De knalgele vuurtoren Skálasnagaviti komt in zicht, en contrasteert enorm met zijn omgeving. De zwarte kliffen van Svörtuloft zijn net zo zwart, als de beroemde kliffen van Dover wit zijn. Vlak voor de vuurtoren die vanaf zee Svörtuloftviti wordt genoemd, ligt een kaap die je met een beetje fantasie in één adem zou kunnen noemen met zijn grote broer: “Kaap Dyrhólaey” in zuid IJsland.
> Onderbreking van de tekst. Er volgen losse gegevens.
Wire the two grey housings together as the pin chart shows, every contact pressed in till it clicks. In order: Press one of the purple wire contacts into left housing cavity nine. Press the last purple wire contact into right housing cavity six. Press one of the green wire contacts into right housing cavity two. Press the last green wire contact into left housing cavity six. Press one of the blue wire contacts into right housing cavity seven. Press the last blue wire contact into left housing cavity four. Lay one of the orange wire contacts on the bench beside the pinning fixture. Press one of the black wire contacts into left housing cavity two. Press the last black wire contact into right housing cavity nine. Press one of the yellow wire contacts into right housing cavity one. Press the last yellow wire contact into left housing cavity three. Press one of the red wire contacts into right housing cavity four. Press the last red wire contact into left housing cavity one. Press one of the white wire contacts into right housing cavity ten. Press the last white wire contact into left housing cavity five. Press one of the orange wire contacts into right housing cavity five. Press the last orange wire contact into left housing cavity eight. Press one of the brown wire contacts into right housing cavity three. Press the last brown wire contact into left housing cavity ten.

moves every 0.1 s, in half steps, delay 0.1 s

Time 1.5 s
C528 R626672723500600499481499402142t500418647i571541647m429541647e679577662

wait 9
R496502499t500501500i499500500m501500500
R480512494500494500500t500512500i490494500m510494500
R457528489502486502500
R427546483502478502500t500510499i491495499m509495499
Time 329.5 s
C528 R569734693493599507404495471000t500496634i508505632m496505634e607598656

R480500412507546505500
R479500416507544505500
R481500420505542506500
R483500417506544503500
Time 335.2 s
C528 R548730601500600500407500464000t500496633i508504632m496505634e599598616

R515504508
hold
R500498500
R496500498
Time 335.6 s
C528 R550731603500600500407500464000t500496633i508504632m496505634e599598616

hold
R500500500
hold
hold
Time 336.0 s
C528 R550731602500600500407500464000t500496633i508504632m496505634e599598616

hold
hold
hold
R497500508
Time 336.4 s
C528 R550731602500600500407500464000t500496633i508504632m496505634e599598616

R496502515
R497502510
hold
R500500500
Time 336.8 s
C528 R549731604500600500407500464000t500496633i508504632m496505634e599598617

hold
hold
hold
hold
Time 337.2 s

Met het felle tegenlicht is het geen eenvoudige opgave om de kliffen, de kaap of de vuurtoren mooi in beeld te brengen, maar na een half uurtje ben ik niet ontevreden met het resultaat.

Ik heb mijn camera net in mijn rugzak gestopt, en met veel moeite de rugzak weer over mijn schouder gegooid als de zon doorbreekt en een regenboog vormt boven de zwarte kliffen. De rugzak wordt weer neergezet, de camera gepakt, en foto’s geschoten.

Onderweg naar de auto herhaalt zich dit nog een keer, al is het dit keer niet voor een regenboog, maar voor mooi licht op de pekzwarte kliffen. Zonder om te kijken loop ik vervolgens naar de auto. Ik wil niet nog een keer in de verleiding worden gebracht de camera tevoorschijn te halen.

O ja momenten, op weg naar je bestemming

Een ander stukje IJslandse natuur waar ik 20 jaar geleden was, is de Svöðufoss. In mijn herinnering reden we over een zeer slechte gravelweg naar een kleine parkeerplaats vanwaar we de rest over modderige paadjes moesten wandelen. De slechte gravelweg is nu vervangen door een strak stuk asfalt, en de parkeerplaats is groot genoeg om wellicht 50 auto’s op kwijt te kunnen. Het doet een beetje afbreuk aan de beleving, en ik ben dan ook blij dat eenmaal het parkeerterrein voorbij we weer kunnen glibberen over modderige paadjes, en een weg over stapstenen moeten zoeken om een klein riviertje over te kunnen steken.

Net zoals we waarschijnlijk 20 jaar geleden ook hebben gedaan, lopen we te dicht naar de waterval vanwaar de schoonheid die we van afstand zagen uit het zicht verdwijnt. De ideale hoek om de waterval te fotograferen is ergens van midden in de rivier, en dat gaat mij net een brug te ver. Ik ga voor de tweede beste optie, en vind een plekje op een klein eilandje in de rivier vanwaar ik bijna het ideale standpunt bereik.

Terug naar Borgarnes

Rest ons nog de rit terug naar Borgarnes, al houd ik in mijn achterhoofd het idee aan om nog even te stoppen bij de iconische berg Kirkjufell. Het is al een heel eind schemerig als we aankomen bij de berg. Ik houd mijn blik gericht op de berg als ik plots hard op de rem moet voor een tiental mensen die hier op de weg lopen. Je mag hier 90 rijden, het is bijna donker, en die… lopen gewoon in donkere kleding op de weg. Mijn adrenaline levels schieten omhoog tezamen met mijn hartslag.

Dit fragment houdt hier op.